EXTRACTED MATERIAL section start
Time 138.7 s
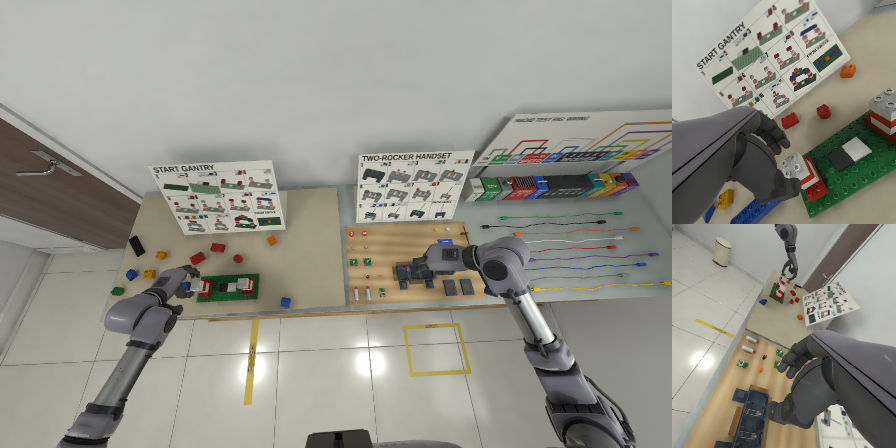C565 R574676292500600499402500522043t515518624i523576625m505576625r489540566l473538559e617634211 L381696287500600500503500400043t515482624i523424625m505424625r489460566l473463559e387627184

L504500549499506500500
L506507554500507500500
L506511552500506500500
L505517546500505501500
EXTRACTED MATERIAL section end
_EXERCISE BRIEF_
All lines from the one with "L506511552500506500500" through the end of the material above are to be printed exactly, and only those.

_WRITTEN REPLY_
L506511552500506500500
L505517546500505501500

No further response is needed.